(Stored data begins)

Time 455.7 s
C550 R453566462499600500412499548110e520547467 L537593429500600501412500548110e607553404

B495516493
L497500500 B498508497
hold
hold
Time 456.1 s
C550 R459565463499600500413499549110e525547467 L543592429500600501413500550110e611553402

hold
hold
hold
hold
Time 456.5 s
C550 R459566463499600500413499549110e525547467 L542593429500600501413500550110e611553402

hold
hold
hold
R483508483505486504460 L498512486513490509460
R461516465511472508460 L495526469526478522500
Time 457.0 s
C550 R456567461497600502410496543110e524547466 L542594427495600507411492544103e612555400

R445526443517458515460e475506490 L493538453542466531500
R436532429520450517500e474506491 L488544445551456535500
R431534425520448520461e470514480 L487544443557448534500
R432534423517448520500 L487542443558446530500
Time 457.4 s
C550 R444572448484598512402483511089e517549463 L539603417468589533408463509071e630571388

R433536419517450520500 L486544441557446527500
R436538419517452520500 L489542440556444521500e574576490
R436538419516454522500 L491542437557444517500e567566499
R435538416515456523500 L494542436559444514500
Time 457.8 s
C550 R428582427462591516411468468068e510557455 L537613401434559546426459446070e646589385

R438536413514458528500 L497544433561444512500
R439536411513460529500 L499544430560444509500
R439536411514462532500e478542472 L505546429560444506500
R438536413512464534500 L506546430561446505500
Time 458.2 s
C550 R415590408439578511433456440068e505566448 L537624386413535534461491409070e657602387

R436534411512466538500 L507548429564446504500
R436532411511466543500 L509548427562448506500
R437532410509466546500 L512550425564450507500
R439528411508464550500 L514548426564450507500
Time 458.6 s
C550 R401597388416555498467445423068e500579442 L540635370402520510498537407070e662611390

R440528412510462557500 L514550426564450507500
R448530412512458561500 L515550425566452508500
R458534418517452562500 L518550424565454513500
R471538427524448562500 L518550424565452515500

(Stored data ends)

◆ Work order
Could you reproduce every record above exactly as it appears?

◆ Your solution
Time 455.7 s
C550 R453566462499600500412499548110e520547467 L537593429500600501412500548110e607553404

B495516493
L497500500 B498508497
hold
hold
Time 456.1 s
C550 R459565463499600500413499549110e525547467 L543592429500600501413500550110e611553402

hold
hold
hold
hold
Time 456.5 s
C550 R459566463499600500413499549110e525547467 L542593429500600501413500550110e611553402

hold
hold
hold
R483508483505486504460 L498512486513490509460
R461516465511472508460 L495526469526478522500
Time 457.0 s
C550 R456567461497600502410496543110e524547466 L542594427495600507411492544103e612555400

R445526443517458515460e475506490 L493538453542466531500
R436532429520450517500e474506491 L488544445551456535500
R431534425520448520461e470514480 L487544443557448534500
R432534423517448520500 L487542443558446530500
Time 457.4 s
C550 R444572448484598512402483511089e517549463 L539603417468589533408463509071e630571388

R433536419517450520500 L486544441557446527500
R436538419517452520500 L489542440556444521500e574576490
R436538419516454522500 L491542437557444517500e567566499
R435538416515456523500 L494542436559444514500
Time 457.8 s
C550 R428582427462591516411468468068e510557455 L537613401434559546426459446070e646589385

R438536413514458528500 L497544433561444512500
R439536411513460529500 L499544430560444509500
R439536411514462532500e478542472 L505546429560444506500
R438536413512464534500 L506546430561446505500
Time 458.2 s
C550 R415590408439578511433456440068e505566448 L537624386413535534461491409070e657602387

R436534411512466538500 L507548429564446504500
R436532411511466543500 L509548427562448506500
R437532410509466546500 L512550425564450507500
R439528411508464550500 L514548426564450507500
Time 458.6 s
C550 R401597388416555498467445423068e500579442 L540635370402520510498537407070e662611390

R440528412510462557500 L514550426564450507500
R448530412512458561500 L515550425566452508500
R458534418517452562500 L518550424565454513500
R471538427524448562500 L518550424565452515500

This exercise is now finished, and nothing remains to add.